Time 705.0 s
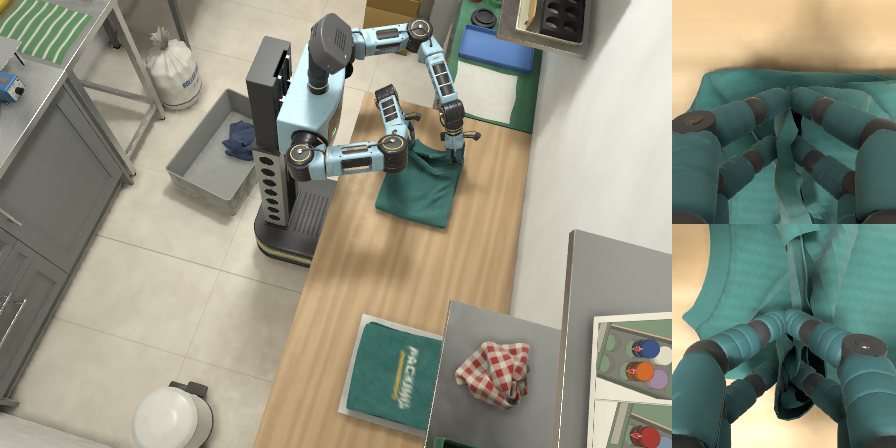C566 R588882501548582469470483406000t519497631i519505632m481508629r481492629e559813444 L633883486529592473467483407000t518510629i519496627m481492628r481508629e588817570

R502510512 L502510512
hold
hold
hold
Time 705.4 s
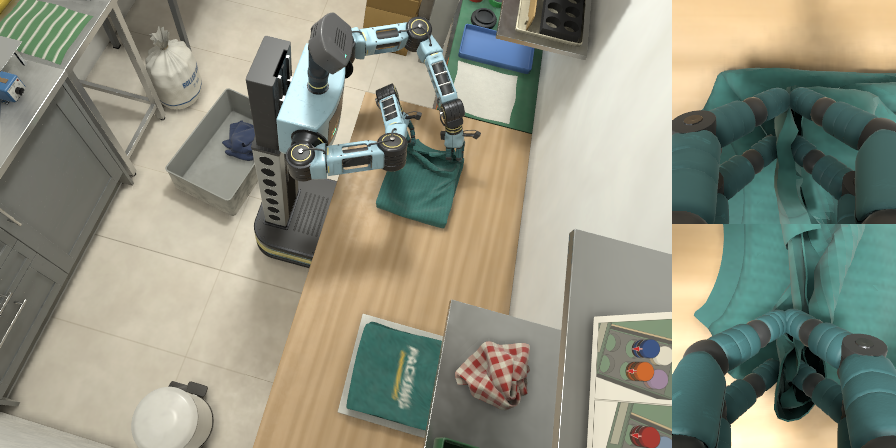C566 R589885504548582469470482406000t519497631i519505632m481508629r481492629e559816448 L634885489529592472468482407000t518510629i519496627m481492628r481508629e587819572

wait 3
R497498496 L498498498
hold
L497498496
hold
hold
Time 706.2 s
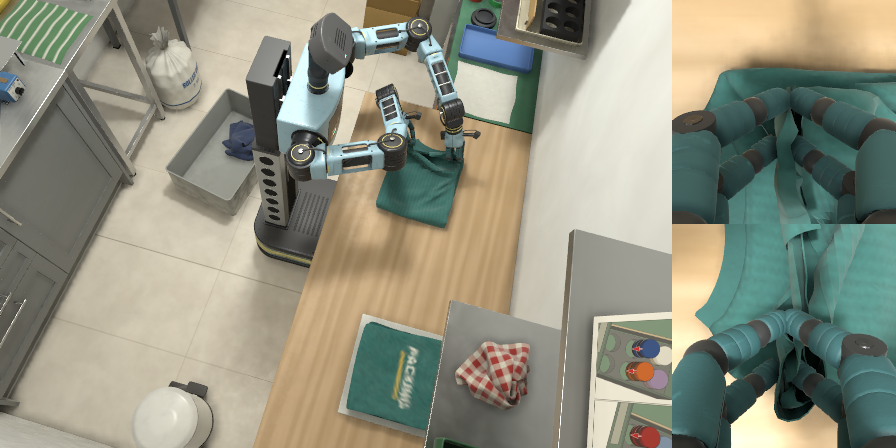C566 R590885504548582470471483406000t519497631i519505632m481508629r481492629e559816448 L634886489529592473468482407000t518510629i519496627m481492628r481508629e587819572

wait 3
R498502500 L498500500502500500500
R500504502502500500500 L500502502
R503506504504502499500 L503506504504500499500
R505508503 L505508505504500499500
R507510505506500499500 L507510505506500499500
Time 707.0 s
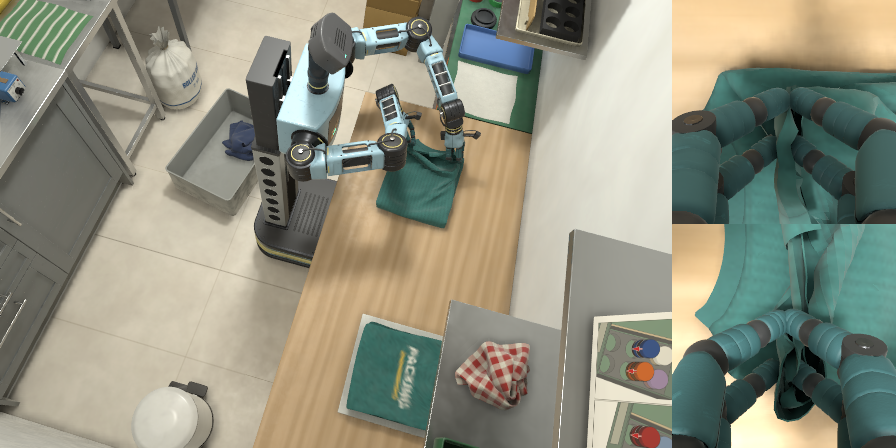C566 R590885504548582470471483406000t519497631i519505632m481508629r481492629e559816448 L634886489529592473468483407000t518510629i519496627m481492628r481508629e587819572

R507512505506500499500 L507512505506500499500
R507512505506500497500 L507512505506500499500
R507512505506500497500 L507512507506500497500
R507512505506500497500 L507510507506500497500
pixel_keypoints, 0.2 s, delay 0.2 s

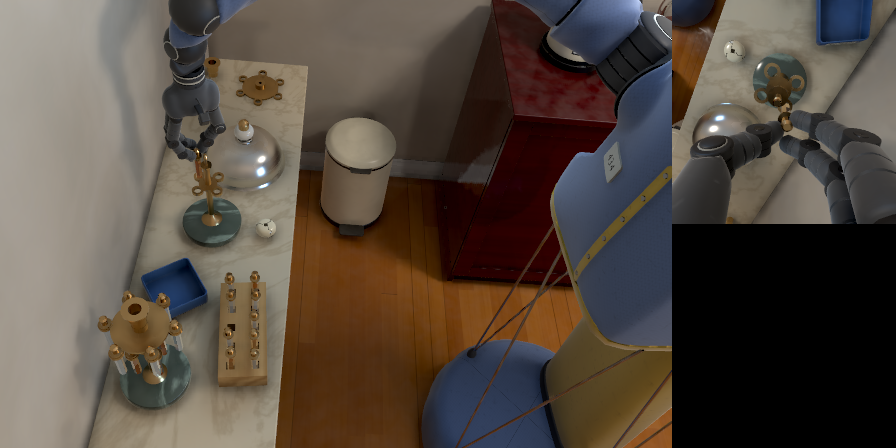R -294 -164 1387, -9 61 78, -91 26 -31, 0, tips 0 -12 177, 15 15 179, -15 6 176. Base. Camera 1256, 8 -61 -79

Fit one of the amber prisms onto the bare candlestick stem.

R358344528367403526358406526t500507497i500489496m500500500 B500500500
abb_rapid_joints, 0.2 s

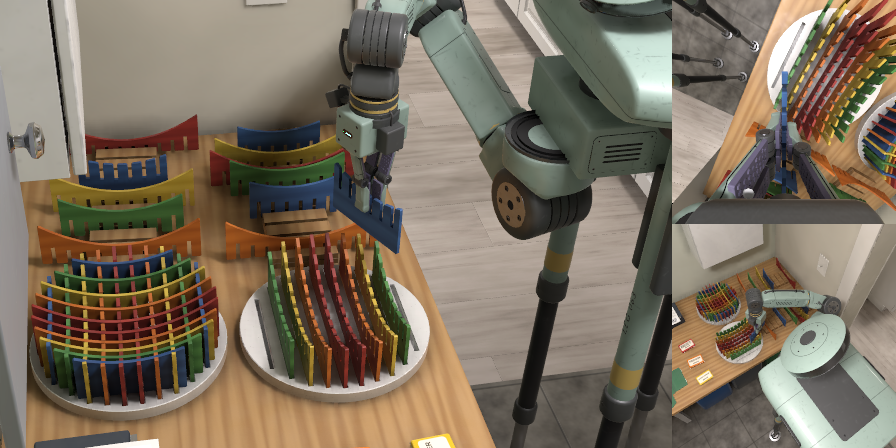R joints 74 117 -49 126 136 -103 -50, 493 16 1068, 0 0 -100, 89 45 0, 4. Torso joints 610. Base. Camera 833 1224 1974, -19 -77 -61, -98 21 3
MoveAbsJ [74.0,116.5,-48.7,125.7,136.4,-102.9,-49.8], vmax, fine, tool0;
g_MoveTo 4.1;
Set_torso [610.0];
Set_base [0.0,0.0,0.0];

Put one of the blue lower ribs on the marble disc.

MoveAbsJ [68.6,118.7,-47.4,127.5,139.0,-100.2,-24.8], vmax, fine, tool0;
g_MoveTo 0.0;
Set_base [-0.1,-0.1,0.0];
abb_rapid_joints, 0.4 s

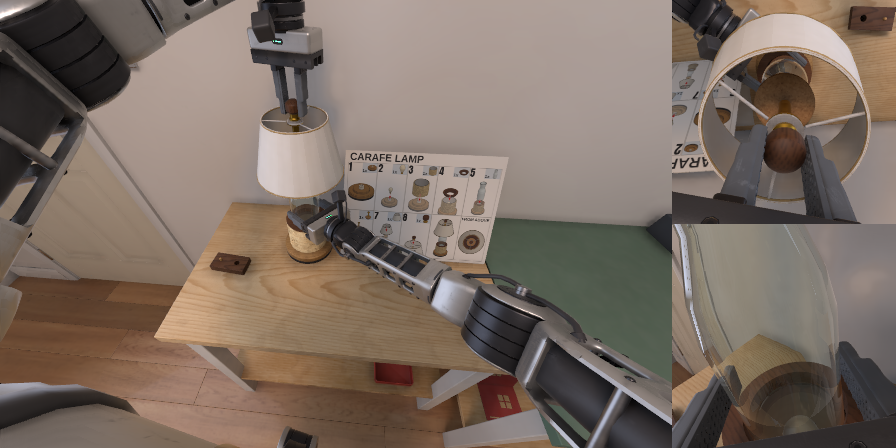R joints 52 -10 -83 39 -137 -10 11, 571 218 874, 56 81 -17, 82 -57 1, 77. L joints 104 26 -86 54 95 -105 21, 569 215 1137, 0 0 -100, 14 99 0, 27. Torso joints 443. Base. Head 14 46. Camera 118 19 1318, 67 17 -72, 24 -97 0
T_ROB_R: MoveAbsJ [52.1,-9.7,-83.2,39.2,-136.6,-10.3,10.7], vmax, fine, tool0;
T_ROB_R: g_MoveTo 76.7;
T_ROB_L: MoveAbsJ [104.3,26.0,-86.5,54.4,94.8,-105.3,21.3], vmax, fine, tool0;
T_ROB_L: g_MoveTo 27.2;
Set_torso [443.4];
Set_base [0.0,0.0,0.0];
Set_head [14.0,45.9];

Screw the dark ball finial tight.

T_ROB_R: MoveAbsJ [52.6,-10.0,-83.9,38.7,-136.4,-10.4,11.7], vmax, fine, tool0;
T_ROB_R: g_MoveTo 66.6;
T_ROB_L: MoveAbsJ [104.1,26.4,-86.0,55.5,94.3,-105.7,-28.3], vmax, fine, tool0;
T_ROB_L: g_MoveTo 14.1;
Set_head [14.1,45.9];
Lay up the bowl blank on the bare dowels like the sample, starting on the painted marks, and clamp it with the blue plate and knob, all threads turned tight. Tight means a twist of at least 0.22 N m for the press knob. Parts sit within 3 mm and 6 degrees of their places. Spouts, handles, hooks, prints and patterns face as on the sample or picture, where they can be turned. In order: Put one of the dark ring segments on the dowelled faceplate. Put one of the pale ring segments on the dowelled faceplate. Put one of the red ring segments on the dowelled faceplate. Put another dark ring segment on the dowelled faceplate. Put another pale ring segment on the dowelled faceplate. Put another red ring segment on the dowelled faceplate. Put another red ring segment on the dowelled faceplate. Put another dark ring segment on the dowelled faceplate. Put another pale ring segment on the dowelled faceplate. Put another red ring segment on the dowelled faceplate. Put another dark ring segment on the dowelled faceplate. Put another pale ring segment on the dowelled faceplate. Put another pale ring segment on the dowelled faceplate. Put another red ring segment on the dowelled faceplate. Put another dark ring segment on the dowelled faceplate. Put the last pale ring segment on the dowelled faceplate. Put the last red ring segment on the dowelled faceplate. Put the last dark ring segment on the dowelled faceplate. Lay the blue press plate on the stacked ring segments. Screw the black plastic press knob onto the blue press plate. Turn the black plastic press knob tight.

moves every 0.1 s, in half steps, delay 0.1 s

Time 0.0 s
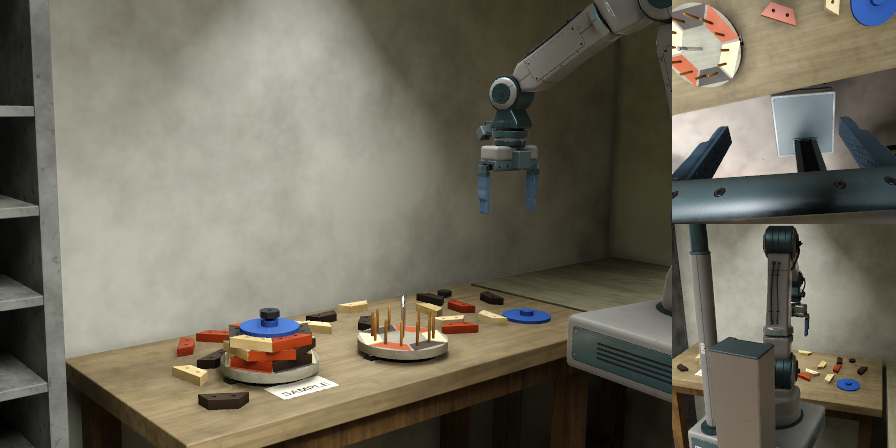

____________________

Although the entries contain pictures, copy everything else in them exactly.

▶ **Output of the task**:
Time 705.0 s
C566 R588882501548582469470483406000t519497631i519505632m481508629r481492629e559813444 L633883486529592473467483407000t518510629i519496627m481492628r481508629e588817570

R502510512 L502510512
hold
hold
hold
Time 705.4 s
C566 R589885504548582469470482406000t519497631i519505632m481508629r481492629e559816448 L634885489529592472468482407000t518510629i519496627m481492628r481508629e587819572

wait 3
R497498496 L498498498
hold
L497498496
hold
hold
Time 706.2 s
C566 R590885504548582470471483406000t519497631i519505632m481508629r481492629e559816448 L634886489529592473468482407000t518510629i519496627m481492628r481508629e587819572

wait 3
R498502500 L498500500502500500500
R500504502502500500500 L500502502
R503506504504502499500 L503506504504500499500
R505508503 L505508505504500499500
R507510505506500499500 L507510505506500499500
Time 707.0 s
C566 R590885504548582470471483406000t519497631i519505632m481508629r481492629e559816448 L634886489529592473468483407000t518510629i519496627m481492628r481508629e587819572

R507512505506500499500 L507512505506500499500
R507512505506500497500 L507512505506500499500
R507512505506500497500 L507512507506500497500
R507512505506500497500 L507510507506500497500
pixel_keypoints, 0.2 s, delay 0.2 s

R -294 -164 1387, -9 61 78, -91 26 -31, 0, tips 0 -12 177, 15 15 179, -15 6 176. Base. Camera 1256, 8 -61 -79

Fit one of the amber prisms onto the bare candlestick stem.

R358344528367403526358406526t500507497i500489496m500500500 B500500500
abb_rapid_joints, 0.2 s

R joints 74 117 -49 126 136 -103 -50, 493 16 1068, 0 0 -100, 89 45 0, 4. Torso joints 610. Base. Camera 833 1224 1974, -19 -77 -61, -98 21 3
MoveAbsJ [74.0,116.5,-48.7,125.7,136.4,-102.9,-49.8], vmax, fine, tool0;
g_MoveTo 4.1;
Set_torso [610.0];
Set_base [0.0,0.0,0.0];

Put one of the blue lower ribs on the marble disc.

MoveAbsJ [68.6,118.7,-47.4,127.5,139.0,-100.2,-24.8], vmax, fine, tool0;
g_MoveTo 0.0;
Set_base [-0.1,-0.1,0.0];
abb_rapid_joints, 0.4 s

R joints 52 -10 -83 39 -137 -10 11, 571 218 874, 56 81 -17, 82 -57 1, 77. L joints 104 26 -86 54 95 -105 21, 569 215 1137, 0 0 -100, 14 99 0, 27. Torso joints 443. Base. Head 14 46. Camera 118 19 1318, 67 17 -72, 24 -97 0
T_ROB_R: MoveAbsJ [52.1,-9.7,-83.2,39.2,-136.6,-10.3,10.7], vmax, fine, tool0;
T_ROB_R: g_MoveTo 76.7;
T_ROB_L: MoveAbsJ [104.3,26.0,-86.5,54.4,94.8,-105.3,21.3], vmax, fine, tool0;
T_ROB_L: g_MoveTo 27.2;
Set_torso [443.4];
Set_base [0.0,0.0,0.0];
Set_head [14.0,45.9];

Screw the dark ball finial tight.

T_ROB_R: MoveAbsJ [52.6,-10.0,-83.9,38.7,-136.4,-10.4,11.7], vmax, fine, tool0;
T_ROB_R: g_MoveTo 66.6;
T_ROB_L: MoveAbsJ [104.1,26.4,-86.0,55.5,94.3,-105.7,-28.3], vmax, fine, tool0;
T_ROB_L: g_MoveTo 14.1;
Set_head [14.1,45.9];
Lay up the bowl blank on the bare dowels like the sample, starting on the painted marks, and clamp it with the blue plate and knob, all threads turned tight. Tight means a twist of at least 0.22 N m for the press knob. Parts sit within 3 mm and 6 degrees of their places. Spouts, handles, hooks, prints and patterns face as on the sample or picture, where they can be turned. In order: Put one of the dark ring segments on the dowelled faceplate. Put one of the pale ring segments on the dowelled faceplate. Put one of the red ring segments on the dowelled faceplate. Put another dark ring segment on the dowelled faceplate. Put another pale ring segment on the dowelled faceplate. Put another red ring segment on the dowelled faceplate. Put another red ring segment on the dowelled faceplate. Put another dark ring segment on the dowelled faceplate. Put another pale ring segment on the dowelled faceplate. Put another red ring segment on the dowelled faceplate. Put another dark ring segment on the dowelled faceplate. Put another pale ring segment on the dowelled faceplate. Put another pale ring segment on the dowelled faceplate. Put another red ring segment on the dowelled faceplate. Put another dark ring segment on the dowelled faceplate. Put the last pale ring segment on the dowelled faceplate. Put the last red ring segment on the dowelled faceplate. Put the last dark ring segment on the dowelled faceplate. Lay the blue press plate on the stacked ring segments. Screw the black plastic press knob onto the blue press plate. Turn the black plastic press knob tight.

moves every 0.1 s, in half steps, delay 0.1 s

Time 0.0 s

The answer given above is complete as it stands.